The concept of rebalancing is fundamental to Kafka's consumer group architecture. When a consumer group is created, the group coordinator assigns partitions to each consumer in the group. Each consumer is responsible for consuming data from its assigned partitions. However, as consumers join or leave the group or new partitions are added to a topic, the partition assignments become unbalanced. This is where rebalancing comes into play[1].
How relalance works
Kafka provides several partition assignment strategies to determine how partitions are assigned during a rebalance and is called an “assignor”. The default partition assignment strategy is round-robin, where Kafka assigns partitions to consumers one after another. However, Kafka also provides “range” and “cooperative sticky” assignment strategies, which may be more appropriate for specific use cases.
When a rebalance occurs:
- Kafka notifies each consumer in the group by sending a GroupCoordinator message.
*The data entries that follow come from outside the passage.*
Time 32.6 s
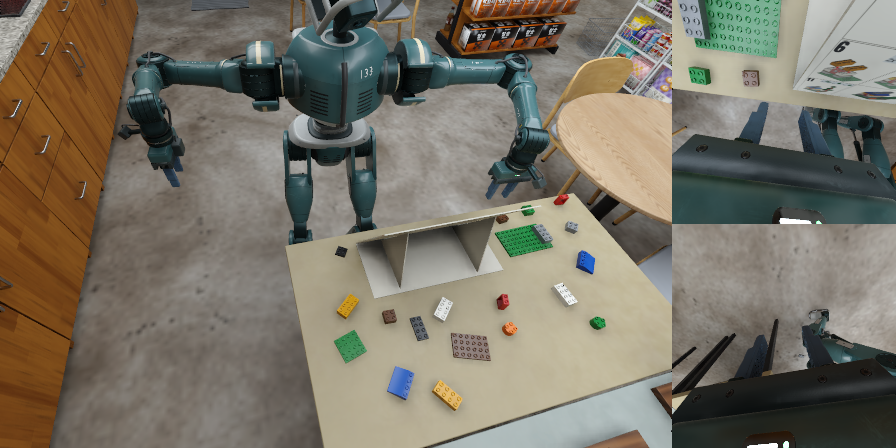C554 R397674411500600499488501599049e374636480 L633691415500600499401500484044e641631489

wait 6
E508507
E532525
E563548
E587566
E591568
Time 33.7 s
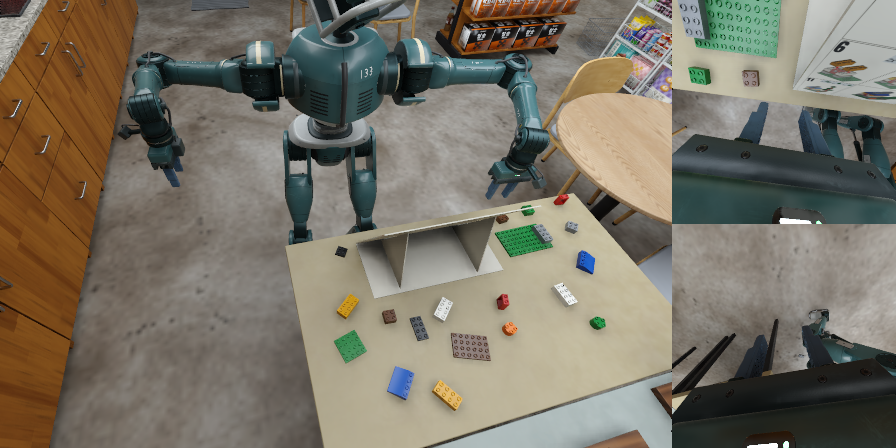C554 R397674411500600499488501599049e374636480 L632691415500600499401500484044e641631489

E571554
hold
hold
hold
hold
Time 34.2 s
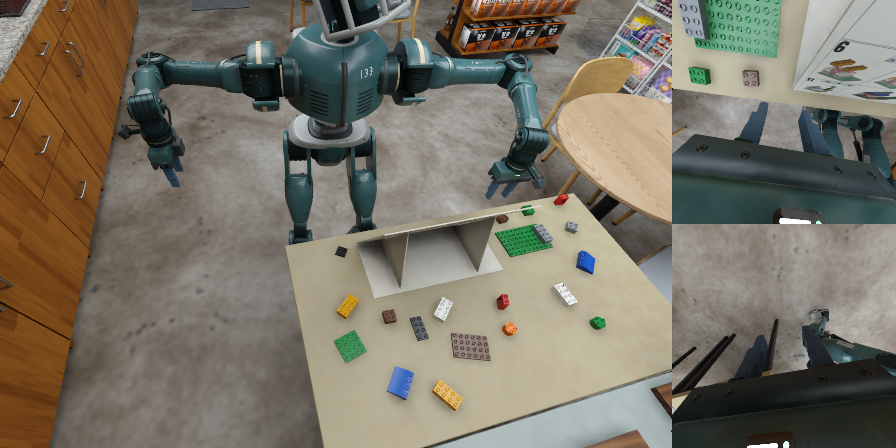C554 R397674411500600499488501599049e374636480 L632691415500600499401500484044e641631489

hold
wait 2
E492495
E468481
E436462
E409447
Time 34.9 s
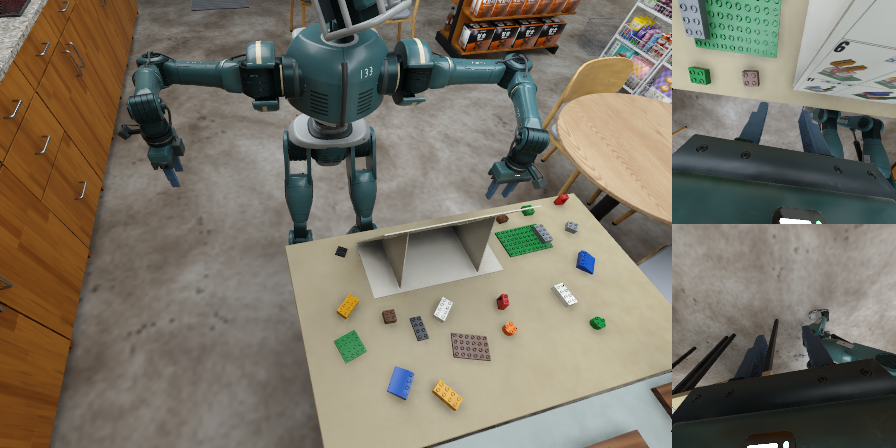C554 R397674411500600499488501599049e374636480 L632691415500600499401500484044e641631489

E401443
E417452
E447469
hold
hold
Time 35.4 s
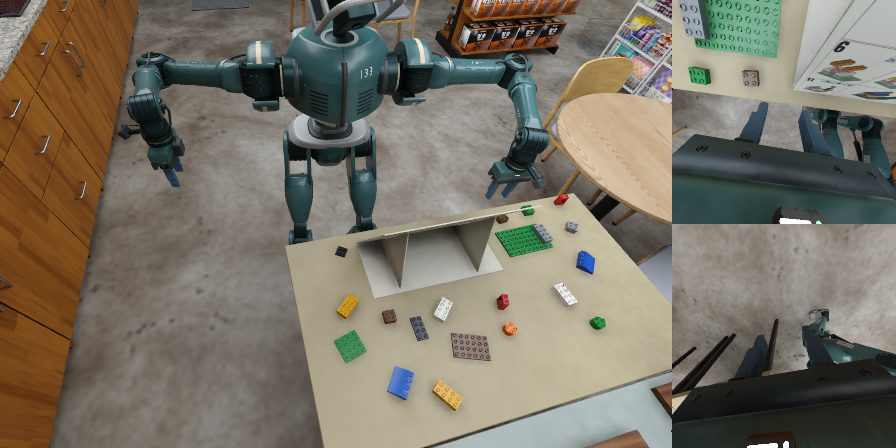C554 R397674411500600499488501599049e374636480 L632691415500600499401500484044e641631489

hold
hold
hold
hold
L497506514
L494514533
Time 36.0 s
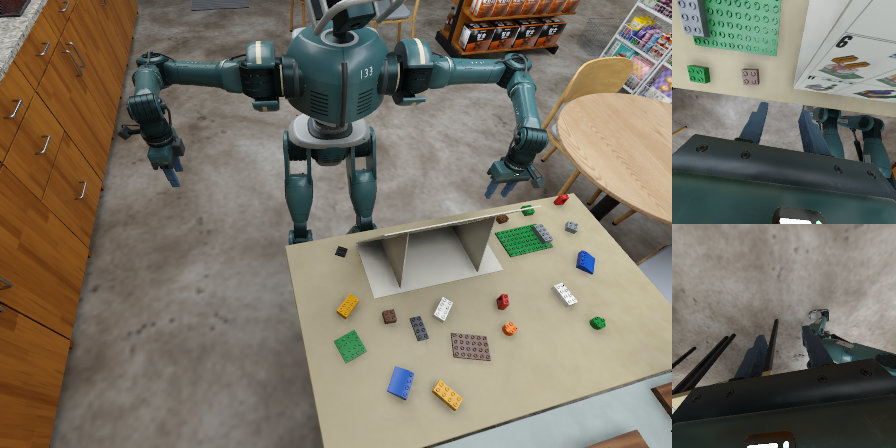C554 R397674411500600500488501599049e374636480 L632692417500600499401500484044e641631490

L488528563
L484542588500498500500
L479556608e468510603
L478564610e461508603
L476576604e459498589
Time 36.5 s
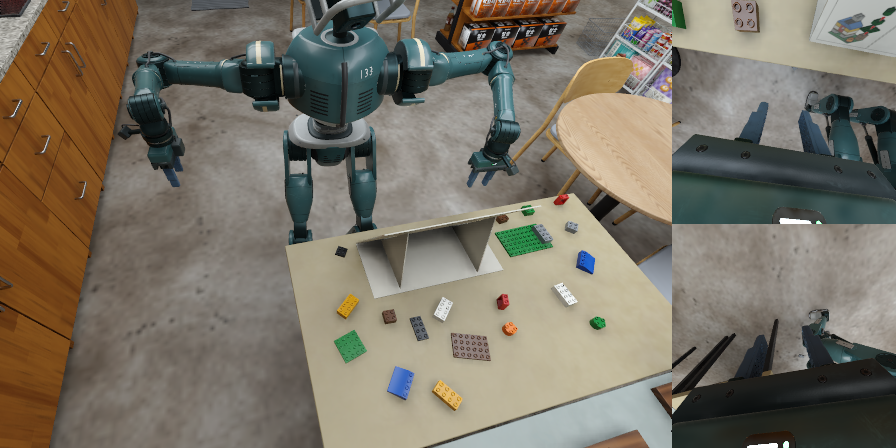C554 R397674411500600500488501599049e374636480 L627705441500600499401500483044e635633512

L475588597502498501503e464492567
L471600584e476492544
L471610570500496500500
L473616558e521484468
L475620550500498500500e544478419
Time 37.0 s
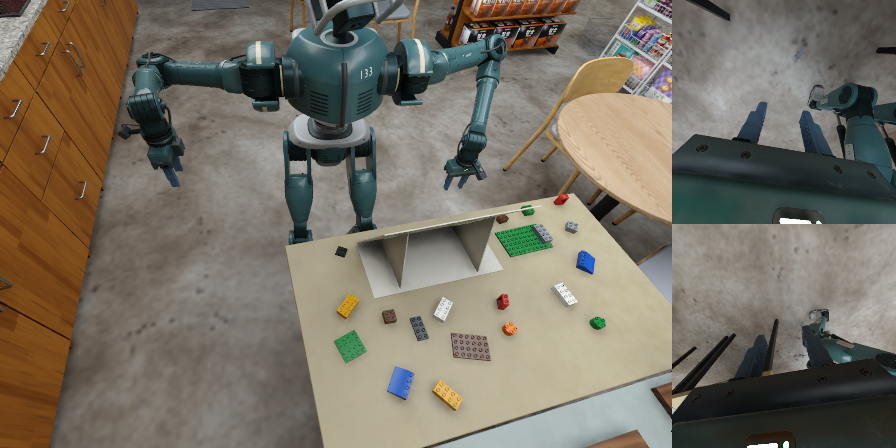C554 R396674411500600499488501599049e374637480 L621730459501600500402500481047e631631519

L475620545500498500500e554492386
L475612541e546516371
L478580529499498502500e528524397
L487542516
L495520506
- Each consumer then responds with a JoinGroup message, indicating its willingness to participate in the rebalance.
- Kafka then uses the selected partition assignment strategy to assign partitions to each consumer in the group.
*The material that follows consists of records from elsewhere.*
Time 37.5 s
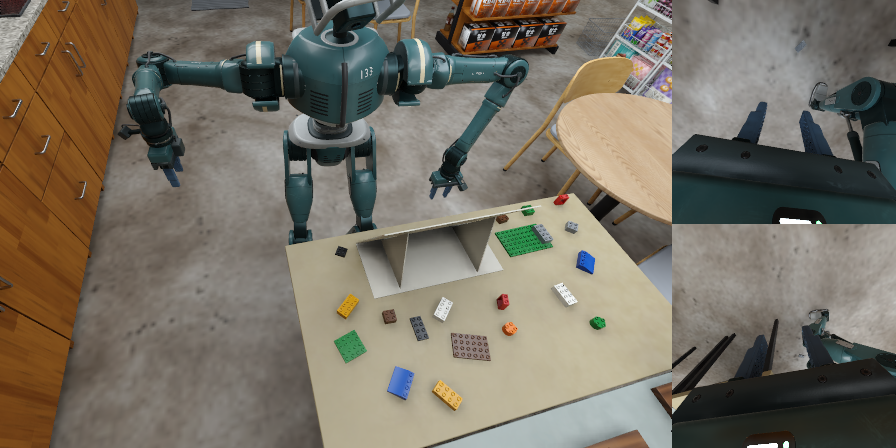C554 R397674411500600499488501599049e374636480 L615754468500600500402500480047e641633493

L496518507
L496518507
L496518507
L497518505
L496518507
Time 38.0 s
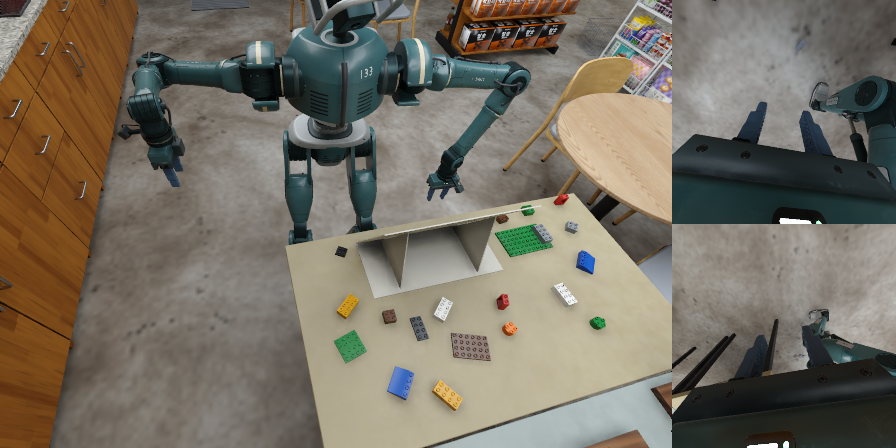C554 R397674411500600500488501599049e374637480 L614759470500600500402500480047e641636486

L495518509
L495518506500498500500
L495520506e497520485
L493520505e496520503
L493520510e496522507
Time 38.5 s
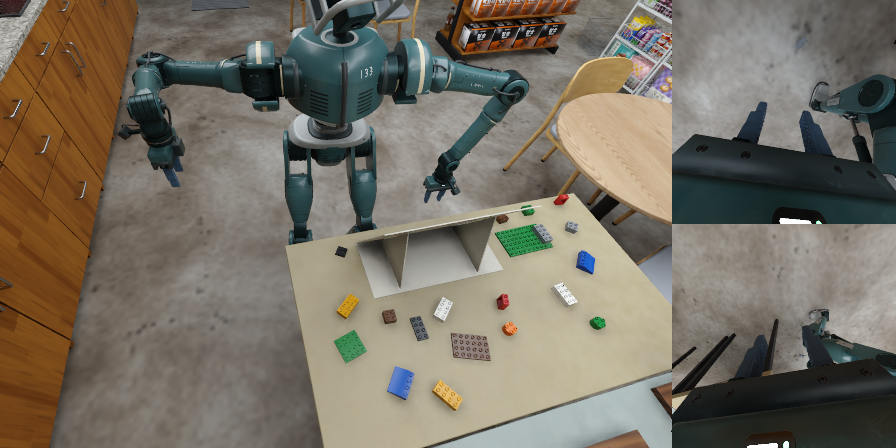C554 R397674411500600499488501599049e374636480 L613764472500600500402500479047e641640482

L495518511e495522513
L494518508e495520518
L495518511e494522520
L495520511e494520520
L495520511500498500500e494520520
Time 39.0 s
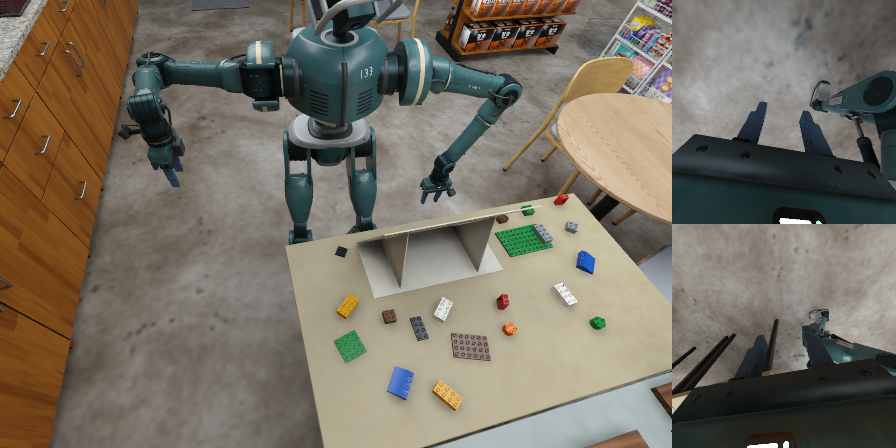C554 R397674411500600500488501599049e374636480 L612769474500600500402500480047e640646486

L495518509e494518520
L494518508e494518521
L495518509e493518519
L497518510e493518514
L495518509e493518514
During a rebalance, Kafka may need to pause data consumption temporarily. This is necessary to ensure all consumers have an up-to-date view of the partition assignments before re-consuming data.
When rebalance happens
- Consumer joins or leaves
- Temporary consumer failure
- Consumer idle for too long
- Topic partitions added
Side effects of Kafka rebalancing
- Increased latency
- Reduced throughput
- Increased resource usage
- Potential data duplication and loss
- Increased complexity
Kafka rebalancing may result in significant data duplication (40% or more in some cases) adding to throughput and cost issues. In rare cases, Kafka rebalancing leads to data loss if improperly handled. For example, a consumer leaves a consumer group while it still has unprocessed messages. Those messages may be lost once the rebalancing process begins. To prevent data loss, it is essential to ensure messages are properly committed to Kafka and that all consumers regularly participate in rebalancing.